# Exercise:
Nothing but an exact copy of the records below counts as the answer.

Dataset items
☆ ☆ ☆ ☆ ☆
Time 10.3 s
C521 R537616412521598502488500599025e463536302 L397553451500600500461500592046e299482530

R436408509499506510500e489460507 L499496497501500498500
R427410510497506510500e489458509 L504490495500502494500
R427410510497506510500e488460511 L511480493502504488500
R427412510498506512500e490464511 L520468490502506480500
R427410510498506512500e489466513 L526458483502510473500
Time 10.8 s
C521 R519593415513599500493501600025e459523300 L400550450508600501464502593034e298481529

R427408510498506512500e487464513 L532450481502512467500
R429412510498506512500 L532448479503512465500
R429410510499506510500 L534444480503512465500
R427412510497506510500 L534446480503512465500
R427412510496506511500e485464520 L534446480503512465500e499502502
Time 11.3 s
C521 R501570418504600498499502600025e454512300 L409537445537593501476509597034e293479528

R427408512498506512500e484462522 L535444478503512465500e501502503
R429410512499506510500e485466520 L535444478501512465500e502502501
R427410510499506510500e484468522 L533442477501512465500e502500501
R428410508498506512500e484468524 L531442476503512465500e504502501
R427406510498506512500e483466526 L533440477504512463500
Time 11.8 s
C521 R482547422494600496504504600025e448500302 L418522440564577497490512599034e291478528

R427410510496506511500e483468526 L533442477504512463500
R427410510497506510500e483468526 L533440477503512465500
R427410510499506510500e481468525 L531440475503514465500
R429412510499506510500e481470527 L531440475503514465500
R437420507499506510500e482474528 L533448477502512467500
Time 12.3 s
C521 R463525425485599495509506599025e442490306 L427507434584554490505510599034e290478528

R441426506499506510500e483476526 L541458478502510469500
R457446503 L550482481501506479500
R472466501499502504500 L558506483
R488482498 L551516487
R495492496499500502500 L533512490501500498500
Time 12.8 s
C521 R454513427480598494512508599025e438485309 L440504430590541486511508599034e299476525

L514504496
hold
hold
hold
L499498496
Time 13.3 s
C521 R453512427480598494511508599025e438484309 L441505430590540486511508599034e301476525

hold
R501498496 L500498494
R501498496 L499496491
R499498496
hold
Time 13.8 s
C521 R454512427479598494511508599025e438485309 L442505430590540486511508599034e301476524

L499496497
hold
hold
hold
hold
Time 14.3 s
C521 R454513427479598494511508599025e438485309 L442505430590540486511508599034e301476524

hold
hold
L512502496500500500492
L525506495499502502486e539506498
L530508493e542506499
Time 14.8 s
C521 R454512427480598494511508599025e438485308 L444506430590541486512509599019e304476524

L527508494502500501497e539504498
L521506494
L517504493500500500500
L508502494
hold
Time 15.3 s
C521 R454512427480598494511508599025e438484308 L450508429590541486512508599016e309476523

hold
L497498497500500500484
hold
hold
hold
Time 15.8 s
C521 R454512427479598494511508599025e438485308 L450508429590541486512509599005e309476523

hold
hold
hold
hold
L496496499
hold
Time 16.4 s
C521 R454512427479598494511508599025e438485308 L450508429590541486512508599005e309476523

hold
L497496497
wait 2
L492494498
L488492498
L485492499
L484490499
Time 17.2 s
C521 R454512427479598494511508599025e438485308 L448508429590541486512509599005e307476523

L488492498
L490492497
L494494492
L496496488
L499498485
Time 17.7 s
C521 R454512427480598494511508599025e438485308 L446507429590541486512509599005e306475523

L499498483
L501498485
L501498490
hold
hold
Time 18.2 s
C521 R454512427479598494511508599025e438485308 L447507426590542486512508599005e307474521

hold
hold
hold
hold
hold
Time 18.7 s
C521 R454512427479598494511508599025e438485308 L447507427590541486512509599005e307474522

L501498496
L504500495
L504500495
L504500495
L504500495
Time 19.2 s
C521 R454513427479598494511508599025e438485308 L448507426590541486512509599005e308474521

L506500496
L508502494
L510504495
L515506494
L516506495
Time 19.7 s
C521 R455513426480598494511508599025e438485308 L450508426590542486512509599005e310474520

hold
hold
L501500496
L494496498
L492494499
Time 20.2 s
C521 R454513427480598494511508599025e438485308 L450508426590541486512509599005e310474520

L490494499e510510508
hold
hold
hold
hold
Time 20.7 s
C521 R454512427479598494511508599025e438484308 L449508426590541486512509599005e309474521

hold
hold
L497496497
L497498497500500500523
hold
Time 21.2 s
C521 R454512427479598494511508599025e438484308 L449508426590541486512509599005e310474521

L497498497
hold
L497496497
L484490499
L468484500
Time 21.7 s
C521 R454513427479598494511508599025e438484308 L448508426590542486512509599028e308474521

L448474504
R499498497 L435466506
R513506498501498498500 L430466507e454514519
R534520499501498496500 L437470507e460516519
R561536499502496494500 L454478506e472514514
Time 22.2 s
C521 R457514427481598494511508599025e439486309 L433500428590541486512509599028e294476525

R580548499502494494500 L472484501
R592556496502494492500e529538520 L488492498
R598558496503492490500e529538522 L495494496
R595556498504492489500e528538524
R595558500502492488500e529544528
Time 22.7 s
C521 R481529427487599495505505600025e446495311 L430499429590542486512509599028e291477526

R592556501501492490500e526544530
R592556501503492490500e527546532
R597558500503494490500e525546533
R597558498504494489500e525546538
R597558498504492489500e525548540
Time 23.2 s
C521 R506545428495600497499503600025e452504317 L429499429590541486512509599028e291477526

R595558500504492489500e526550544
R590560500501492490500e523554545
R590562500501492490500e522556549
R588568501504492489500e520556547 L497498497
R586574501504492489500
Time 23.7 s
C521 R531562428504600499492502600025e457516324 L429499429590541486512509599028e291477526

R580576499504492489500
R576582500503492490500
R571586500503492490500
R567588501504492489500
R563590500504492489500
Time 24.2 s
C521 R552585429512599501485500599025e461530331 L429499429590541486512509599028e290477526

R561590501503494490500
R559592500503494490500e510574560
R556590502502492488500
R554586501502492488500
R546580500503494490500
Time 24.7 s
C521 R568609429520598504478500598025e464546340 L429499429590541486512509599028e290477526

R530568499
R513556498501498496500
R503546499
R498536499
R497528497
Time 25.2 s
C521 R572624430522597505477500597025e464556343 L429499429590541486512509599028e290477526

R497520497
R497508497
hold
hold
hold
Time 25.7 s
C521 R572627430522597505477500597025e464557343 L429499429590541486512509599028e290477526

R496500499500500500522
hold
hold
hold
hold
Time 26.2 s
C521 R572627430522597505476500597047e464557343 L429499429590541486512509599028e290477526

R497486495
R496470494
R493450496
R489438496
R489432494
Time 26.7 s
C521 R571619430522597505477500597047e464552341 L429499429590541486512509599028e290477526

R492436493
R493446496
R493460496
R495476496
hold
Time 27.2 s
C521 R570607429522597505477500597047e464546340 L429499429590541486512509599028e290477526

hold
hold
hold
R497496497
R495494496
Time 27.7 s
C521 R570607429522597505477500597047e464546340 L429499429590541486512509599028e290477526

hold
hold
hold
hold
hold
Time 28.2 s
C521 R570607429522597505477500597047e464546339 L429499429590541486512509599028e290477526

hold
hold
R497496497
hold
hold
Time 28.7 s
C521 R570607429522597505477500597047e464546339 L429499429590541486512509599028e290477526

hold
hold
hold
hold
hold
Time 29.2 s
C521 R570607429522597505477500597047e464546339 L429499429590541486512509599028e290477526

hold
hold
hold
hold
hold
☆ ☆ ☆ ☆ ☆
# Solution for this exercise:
Time 10.3 s
C521 R537616412521598502488500599025e463536302 L397553451500600500461500592046e299482530

R436408509499506510500e489460507 L499496497501500498500
R427410510497506510500e489458509 L504490495500502494500
R427410510497506510500e488460511 L511480493502504488500
R427412510498506512500e490464511 L520468490502506480500
R427410510498506512500e489466513 L526458483502510473500
Time 10.8 s
C521 R519593415513599500493501600025e459523300 L400550450508600501464502593034e298481529

R427408510498506512500e487464513 L532450481502512467500
R429412510498506512500 L532448479503512465500
R429410510499506510500 L534444480503512465500
R427412510497506510500 L534446480503512465500
R427412510496506511500e485464520 L534446480503512465500e499502502
Time 11.3 s
C521 R501570418504600498499502600025e454512300 L409537445537593501476509597034e293479528

R427408512498506512500e484462522 L535444478503512465500e501502503
R429410512499506510500e485466520 L535444478501512465500e502502501
R427410510499506510500e484468522 L533442477501512465500e502500501
R428410508498506512500e484468524 L531442476503512465500e504502501
R427406510498506512500e483466526 L533440477504512463500
Time 11.8 s
C521 R482547422494600496504504600025e448500302 L418522440564577497490512599034e291478528

R427410510496506511500e483468526 L533442477504512463500
R427410510497506510500e483468526 L533440477503512465500
R427410510499506510500e481468525 L531440475503514465500
R429412510499506510500e481470527 L531440475503514465500
R437420507499506510500e482474528 L533448477502512467500
Time 12.3 s
C521 R463525425485599495509506599025e442490306 L427507434584554490505510599034e290478528

R441426506499506510500e483476526 L541458478502510469500
R457446503 L550482481501506479500
R472466501499502504500 L558506483
R488482498 L551516487
R495492496499500502500 L533512490501500498500
Time 12.8 s
C521 R454513427480598494512508599025e438485309 L440504430590541486511508599034e299476525

L514504496
hold
hold
hold
L499498496
Time 13.3 s
C521 R453512427480598494511508599025e438484309 L441505430590540486511508599034e301476525

hold
R501498496 L500498494
R501498496 L499496491
R499498496
hold
Time 13.8 s
C521 R454512427479598494511508599025e438485309 L442505430590540486511508599034e301476524

L499496497
hold
hold
hold
hold
Time 14.3 s
C521 R454513427479598494511508599025e438485309 L442505430590540486511508599034e301476524

hold
hold
L512502496500500500492
L525506495499502502486e539506498
L530508493e542506499
Time 14.8 s
C521 R454512427480598494511508599025e438485308 L444506430590541486512509599019e304476524

L527508494502500501497e539504498
L521506494
L517504493500500500500
L508502494
hold
Time 15.3 s
C521 R454512427480598494511508599025e438484308 L450508429590541486512508599016e309476523

hold
L497498497500500500484
hold
hold
hold
Time 15.8 s
C521 R454512427479598494511508599025e438485308 L450508429590541486512509599005e309476523

hold
hold
hold
hold
L496496499
hold
Time 16.4 s
C521 R454512427479598494511508599025e438485308 L450508429590541486512508599005e309476523

hold
L497496497
wait 2
L492494498
L488492498
L485492499
L484490499
Time 17.2 s
C521 R454512427479598494511508599025e438485308 L448508429590541486512509599005e307476523

L488492498
L490492497
L494494492
L496496488
L499498485
Time 17.7 s
C521 R454512427480598494511508599025e438485308 L446507429590541486512509599005e306475523

L499498483
L501498485
L501498490
hold
hold
Time 18.2 s
C521 R454512427479598494511508599025e438485308 L447507426590542486512508599005e307474521

hold
hold
hold
hold
hold
Time 18.7 s
C521 R454512427479598494511508599025e438485308 L447507427590541486512509599005e307474522

L501498496
L504500495
L504500495
L504500495
L504500495
Time 19.2 s
C521 R454513427479598494511508599025e438485308 L448507426590541486512509599005e308474521

L506500496
L508502494
L510504495
L515506494
L516506495
Time 19.7 s
C521 R455513426480598494511508599025e438485308 L450508426590542486512509599005e310474520

hold
hold
L501500496
L494496498
L492494499
Time 20.2 s
C521 R454513427480598494511508599025e438485308 L450508426590541486512509599005e310474520

L490494499e510510508
hold
hold
hold
hold
Time 20.7 s
C521 R454512427479598494511508599025e438484308 L449508426590541486512509599005e309474521

hold
hold
L497496497
L497498497500500500523
hold
Time 21.2 s
C521 R454512427479598494511508599025e438484308 L449508426590541486512509599005e310474521

L497498497
hold
L497496497
L484490499
L468484500
Time 21.7 s
C521 R454513427479598494511508599025e438484308 L448508426590542486512509599028e308474521

L448474504
R499498497 L435466506
R513506498501498498500 L430466507e454514519
R534520499501498496500 L437470507e460516519
R561536499502496494500 L454478506e472514514
Time 22.2 s
C521 R457514427481598494511508599025e439486309 L433500428590541486512509599028e294476525

R580548499502494494500 L472484501
R592556496502494492500e529538520 L488492498
R598558496503492490500e529538522 L495494496
R595556498504492489500e528538524
R595558500502492488500e529544528
Time 22.7 s
C521 R481529427487599495505505600025e446495311 L430499429590542486512509599028e291477526

R592556501501492490500e526544530
R592556501503492490500e527546532
R597558500503494490500e525546533
R597558498504494489500e525546538
R597558498504492489500e525548540
Time 23.2 s
C521 R506545428495600497499503600025e452504317 L429499429590541486512509599028e291477526

R595558500504492489500e526550544
R590560500501492490500e523554545
R590562500501492490500e522556549
R588568501504492489500e520556547 L497498497
R586574501504492489500
Time 23.7 s
C521 R531562428504600499492502600025e457516324 L429499429590541486512509599028e291477526

R580576499504492489500
R576582500503492490500
R571586500503492490500
R567588501504492489500
R563590500504492489500
Time 24.2 s
C521 R552585429512599501485500599025e461530331 L429499429590541486512509599028e290477526

R561590501503494490500
R559592500503494490500e510574560
R556590502502492488500
R554586501502492488500
R546580500503494490500
Time 24.7 s
C521 R568609429520598504478500598025e464546340 L429499429590541486512509599028e290477526

R530568499
R513556498501498496500
R503546499
R498536499
R497528497
Time 25.2 s
C521 R572624430522597505477500597025e464556343 L429499429590541486512509599028e290477526

R497520497
R497508497
hold
hold
hold
Time 25.7 s
C521 R572627430522597505477500597025e464557343 L429499429590541486512509599028e290477526

R496500499500500500522
hold
hold
hold
hold
Time 26.2 s
C521 R572627430522597505476500597047e464557343 L429499429590541486512509599028e290477526

R497486495
R496470494
R493450496
R489438496
R489432494
Time 26.7 s
C521 R571619430522597505477500597047e464552341 L429499429590541486512509599028e290477526

R492436493
R493446496
R493460496
R495476496
hold
Time 27.2 s
C521 R570607429522597505477500597047e464546340 L429499429590541486512509599028e290477526

hold
hold
hold
R497496497
R495494496
Time 27.7 s
C521 R570607429522597505477500597047e464546340 L429499429590541486512509599028e290477526

hold
hold
hold
hold
hold
Time 28.2 s
C521 R570607429522597505477500597047e464546339 L429499429590541486512509599028e290477526

hold
hold
R497496497
hold
hold
Time 28.7 s
C521 R570607429522597505477500597047e464546339 L429499429590541486512509599028e290477526

hold
hold
hold
hold
hold
Time 29.2 s
C521 R570607429522597505477500597047e464546339 L429499429590541486512509599028e290477526

hold
hold
hold
hold
hold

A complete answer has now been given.